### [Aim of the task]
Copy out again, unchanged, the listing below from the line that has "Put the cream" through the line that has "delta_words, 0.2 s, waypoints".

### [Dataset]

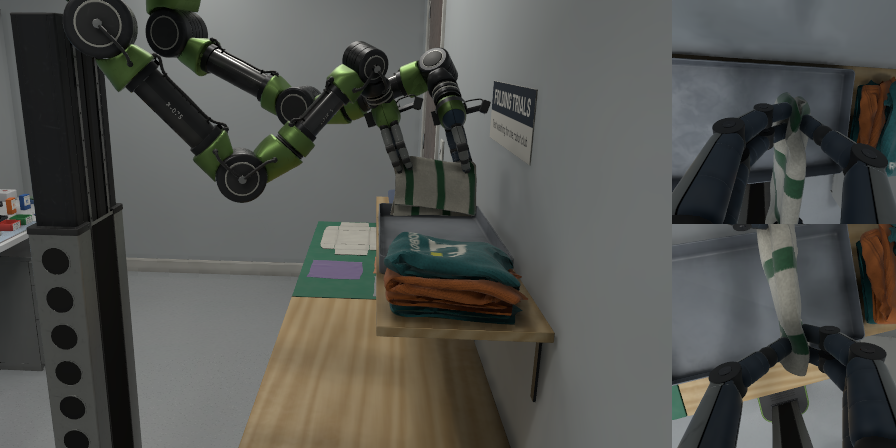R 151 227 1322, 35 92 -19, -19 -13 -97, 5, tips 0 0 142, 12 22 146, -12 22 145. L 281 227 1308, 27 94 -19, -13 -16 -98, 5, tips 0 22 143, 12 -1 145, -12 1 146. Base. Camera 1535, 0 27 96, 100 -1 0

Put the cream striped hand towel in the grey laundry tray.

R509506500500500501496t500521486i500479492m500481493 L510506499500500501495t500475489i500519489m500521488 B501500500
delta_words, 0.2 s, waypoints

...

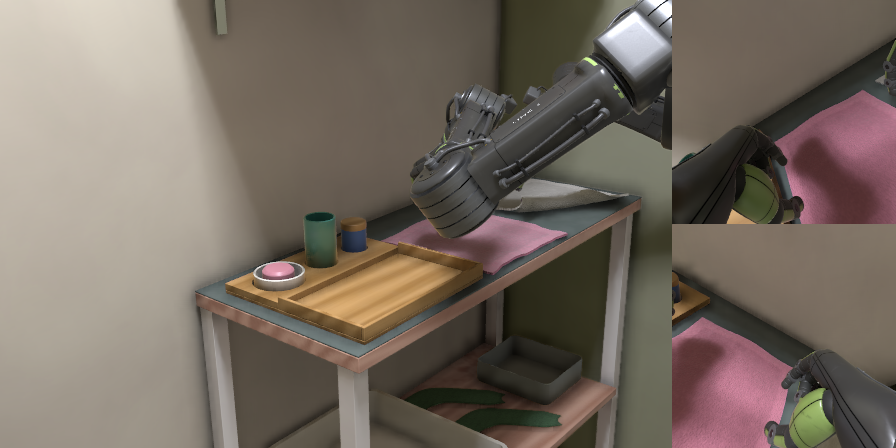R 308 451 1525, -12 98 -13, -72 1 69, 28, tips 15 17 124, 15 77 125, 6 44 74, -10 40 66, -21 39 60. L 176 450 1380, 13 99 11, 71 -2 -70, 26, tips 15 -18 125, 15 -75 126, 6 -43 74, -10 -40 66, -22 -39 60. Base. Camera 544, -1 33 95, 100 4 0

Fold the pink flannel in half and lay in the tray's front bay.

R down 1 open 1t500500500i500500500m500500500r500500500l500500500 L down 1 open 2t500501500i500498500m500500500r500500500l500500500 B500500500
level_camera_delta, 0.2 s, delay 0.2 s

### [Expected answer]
Put the cream striped hand towel in the grey laundry tray.

R509506500500500501496t500521486i500479492m500481493 L510506499500500501495t500475489i500519489m500521488 B501500500
delta_words, 0.2 s, waypoints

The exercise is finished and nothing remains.